It’s about time: Moratorium on federal death penalty


In a welcome move, US attorney general Merrick Garland has imposed a moratorium on the federal death penalty.

The US attorney general has imposed a moratorium on all federal executions while the justice department reviews its policies and procedures on capital punishment. Civil rights and criminal justice advocates have been pushing for a halt following a wave of controversial executions under the Trump administration.

Citing the disproportionate impact of capital punishment on people of color, and deep controversy over the drugs used to put people to death, the attorney general, Merrick Garland, ordered a temporary pause on scheduling executions.

The death penalty is a barbaric practice and an abomination that has no place in any society that claims to be civilized. In the US, the death penalty can be imposed under state law or federal law. Homicides are usually prosecuted under state laws and these vary from state to state but under certain circumstances, people can be sentenced under federal law. Currently there are about 2,500 people on what is called death row, almost all of them under state laws with about 50 of them under federal law. It is just these 50 that are affected by the latest moratorium. Currently 27 states have the death penalty on their books and 23 have abolished it. Of the 27 still with the death penalty, in three of them governors have imposed a moratorium on carrying them out.

The federal government had imposed a moratorium on carrying out the death penalty since 2003. But in July of 2020, Trump and his attorney general Bill Barr, in a disgusting display of bloodlust, decided to go on a killing spree and execute as many people on death row as they could before they left office.

Donald Trump’s justice department resumed federal executions in July, after a 17-year hiatus. No president in more than 120 years had overseen as many federal executions. The last inmate to be executed, Dustin Higgs, was put to death at the federal prison complex in Terre Haute, Indiana, less than a week before Trump left office.

A total of 13 executions were carried out in that six-month period. They were perhaps motivated by the fact that then-presumptive Democratic candidate candidate Joe Biden said that he was opposed to the death penalty.

Biden has long had a history of being a political weathervane, shifting his positionwith the prevailing winds. During the height of the punitive war on crime period, he was in favor of the death penalty.

As a then-proponent of the death penalty, [Biden] helped craft 1994 laws that added 60 federal crimes for which someone could be put to death, including kidnappings during which someone dies. He later conceded the laws disproportionately affected Black people.

I am glad that he has shifted his stance.

Comments

  1. Who Cares says

    @Matt G(#1):
    I’m still waiting for someone to sue the IRS to revoke the religious exemption from the Catholic church. Something about only being able to keep it while they are not attempting to coerce the US government into a specific action.

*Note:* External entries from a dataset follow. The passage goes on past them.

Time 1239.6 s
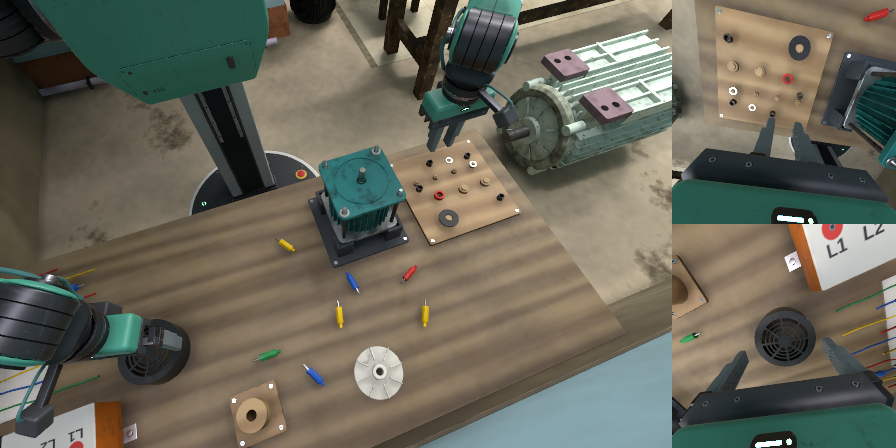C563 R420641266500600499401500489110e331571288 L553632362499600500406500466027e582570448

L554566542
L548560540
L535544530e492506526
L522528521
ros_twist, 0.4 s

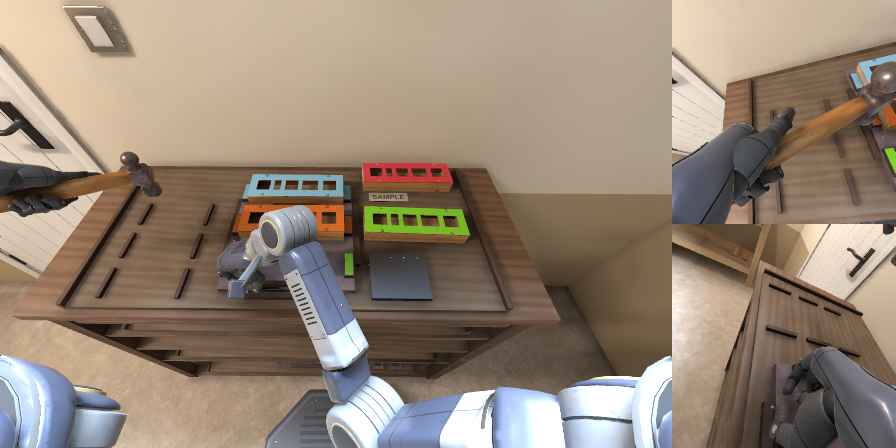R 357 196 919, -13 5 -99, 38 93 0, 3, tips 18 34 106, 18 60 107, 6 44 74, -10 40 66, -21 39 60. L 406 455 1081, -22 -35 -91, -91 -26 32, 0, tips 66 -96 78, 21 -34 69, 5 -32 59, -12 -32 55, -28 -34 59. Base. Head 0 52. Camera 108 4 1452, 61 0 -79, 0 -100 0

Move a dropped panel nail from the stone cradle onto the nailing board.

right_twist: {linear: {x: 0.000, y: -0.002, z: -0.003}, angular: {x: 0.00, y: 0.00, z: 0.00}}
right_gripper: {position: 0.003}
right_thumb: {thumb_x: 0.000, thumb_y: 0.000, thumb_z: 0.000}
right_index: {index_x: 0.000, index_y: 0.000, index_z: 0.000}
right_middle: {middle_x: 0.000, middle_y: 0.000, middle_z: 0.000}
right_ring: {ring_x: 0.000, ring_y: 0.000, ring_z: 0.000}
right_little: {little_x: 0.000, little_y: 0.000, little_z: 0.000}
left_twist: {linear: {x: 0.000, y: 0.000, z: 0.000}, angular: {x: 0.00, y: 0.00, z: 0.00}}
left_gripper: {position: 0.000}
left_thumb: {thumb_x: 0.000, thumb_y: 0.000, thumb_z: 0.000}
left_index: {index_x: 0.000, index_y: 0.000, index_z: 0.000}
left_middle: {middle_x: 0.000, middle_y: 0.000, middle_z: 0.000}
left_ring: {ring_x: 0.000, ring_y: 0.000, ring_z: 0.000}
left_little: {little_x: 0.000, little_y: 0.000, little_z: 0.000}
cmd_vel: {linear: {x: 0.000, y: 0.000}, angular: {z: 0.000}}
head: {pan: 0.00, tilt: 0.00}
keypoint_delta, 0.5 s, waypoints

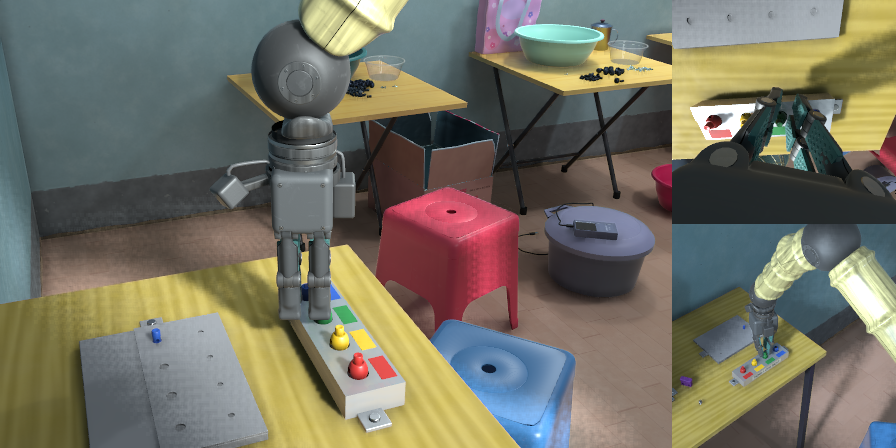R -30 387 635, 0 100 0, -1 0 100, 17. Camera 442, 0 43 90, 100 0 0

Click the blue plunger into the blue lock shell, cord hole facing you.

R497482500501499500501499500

  2. consciousness razor says

    This is just kicking the can down the road for the next administration. They wasted six months in office before they got around to pausing it temporarily in order to “review” the DOJ’s stance, when we should just abolish the practice altogether at the state and federal levels.

  3. John Morales says

    consciousness razor, it’s fair to say it’s not much and that it’s belated, but perhaps acknowledging that’s better than expediting executions and doing nothing at all is even more fair.

  4. says

    They should still keep torture as a capital crime, and enforce it on every president who allowed Gitmo to operate under their term of office. Chop ’em all.

  5. jrkrideau says

    The death penalty is a barbaric practice and an abomination that has no place in any society that claims to be civilized.

    It leaves the USA in the distinguished company of such nations as Saudi Arabia and Iran.